Expositiones Mathematicae ( IF 0.7 ) Pub Date : 2023-01-07 , DOI: 10.1016/j.exmath.2022.12.004 Evangelos A. Nikitopoulos
Fix a unital -algebra , and write for the set of self-adjoint elements of . Also, if is a continuous function, then write for the operator function defined via functional calculus. In this paper, we introduce and study a space of functions such that, no matter the choice of , the operator function is -times continuously Fréchet differentiable.
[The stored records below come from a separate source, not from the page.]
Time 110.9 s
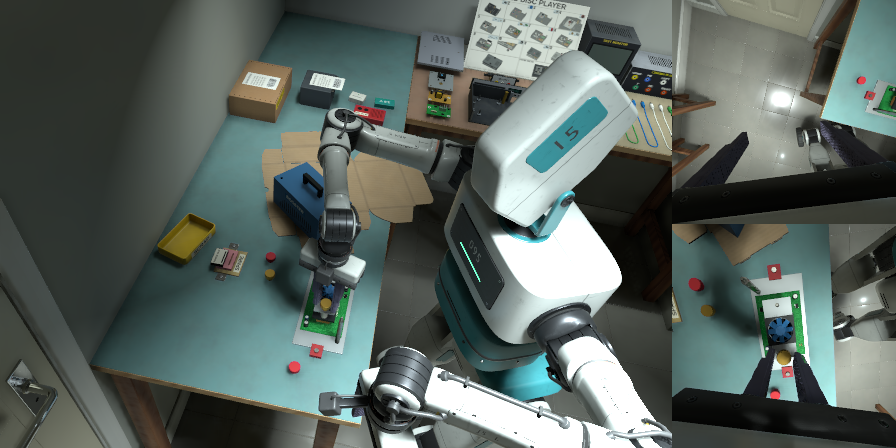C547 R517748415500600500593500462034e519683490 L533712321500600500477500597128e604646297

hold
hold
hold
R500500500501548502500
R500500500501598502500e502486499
In other words, if , then “lifts” to a map , for any (possibly noncommutative) unital -algebra . For this reason, we call the space of noncommutative functions. Our proof that , which requires only knowledge of the Fréchet derivatives of polynomials and operator norm estimates for “multiple operator integrals” (MOIs), is more elementary than the standard approach; nevertheless, contains all functions for which comparable results are known. Specifically, we prove that contains the homogeneous Besov space and the Hölder space . We highlight, however, that the results in this paper are the first of their type to be proven for arbitrary unital -algebras, and that the extension to such a general setting makes use of the author’s recent resolution of certain “separability issues” with the definition of MOIs. Finally, we prove by exhibiting specific examples that , where is the “localized” th Wiener space.
中文翻译:
非交换 Ck 函数和算子函数的 Fréchet 导数
修理单位-代数, 和写对于自伴随元素的集合. 另外,如果是连续函数,则写对于运算符函数 通过泛函定义。在本文中,我们介绍并研究了一个空间的功能这样,无论选择, 运算符函数是- 次连续 Fréchet 可微。换句话说,如果, 然后“提升”到地图,对于任何(可能是非交换的)单元-代数. 为此,我们称非交换空间 功能。我们的证明,它只需要了解多项式的 Fréchet 导数和“多算子积分”(MOI)的算子范数估计,比标准方法更基本;尽管如此,包含已知可比较结果的所有函数。具体来说,我们证明包含齐次 Besov 空间和霍尔德空间. 然而,我们强调,本文中的结果是第一个被证明适用于任意单元的类型-algebras,并且这种一般设置的扩展利用了作者最近通过 MOI 的定义解决的某些“可分离性问题”。最后,我们通过展示具体例子来证明, 在哪里是“本地化”维纳空间。